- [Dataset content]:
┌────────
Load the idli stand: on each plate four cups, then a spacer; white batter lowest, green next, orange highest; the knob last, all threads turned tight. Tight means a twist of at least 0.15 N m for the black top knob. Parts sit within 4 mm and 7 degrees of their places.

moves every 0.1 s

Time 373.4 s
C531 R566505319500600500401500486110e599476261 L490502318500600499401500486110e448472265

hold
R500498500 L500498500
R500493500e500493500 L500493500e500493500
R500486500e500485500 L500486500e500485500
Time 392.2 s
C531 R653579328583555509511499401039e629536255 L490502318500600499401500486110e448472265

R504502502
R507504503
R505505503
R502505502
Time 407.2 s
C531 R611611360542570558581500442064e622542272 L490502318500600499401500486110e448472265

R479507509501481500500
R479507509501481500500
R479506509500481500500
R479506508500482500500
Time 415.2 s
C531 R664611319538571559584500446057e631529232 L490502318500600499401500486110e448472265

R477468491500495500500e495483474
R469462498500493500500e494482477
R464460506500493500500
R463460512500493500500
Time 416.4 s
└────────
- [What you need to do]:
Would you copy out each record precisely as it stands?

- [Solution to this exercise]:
Load the idli stand: on each plate four cups, then a spacer; white batter lowest, green next, orange highest; the knob last, all threads turned tight. Tight means a twist of at least 0.15 N m for the black top knob. Parts sit within 4 mm and 7 degrees of their places.

moves every 0.1 s

Time 373.4 s
C531 R566505319500600500401500486110e599476261 L490502318500600499401500486110e448472265

hold
R500498500 L500498500
R500493500e500493500 L500493500e500493500
R500486500e500485500 L500486500e500485500
Time 392.2 s
C531 R653579328583555509511499401039e629536255 L490502318500600499401500486110e448472265

R504502502
R507504503
R505505503
R502505502
Time 407.2 s
C531 R611611360542570558581500442064e622542272 L490502318500600499401500486110e448472265

R479507509501481500500
R479507509501481500500
R479506509500481500500
R479506508500482500500
Time 415.2 s
C531 R664611319538571559584500446057e631529232 L490502318500600499401500486110e448472265

R477468491500495500500e495483474
R469462498500493500500e494482477
R464460506500493500500
R463460512500493500500
Time 416.4 s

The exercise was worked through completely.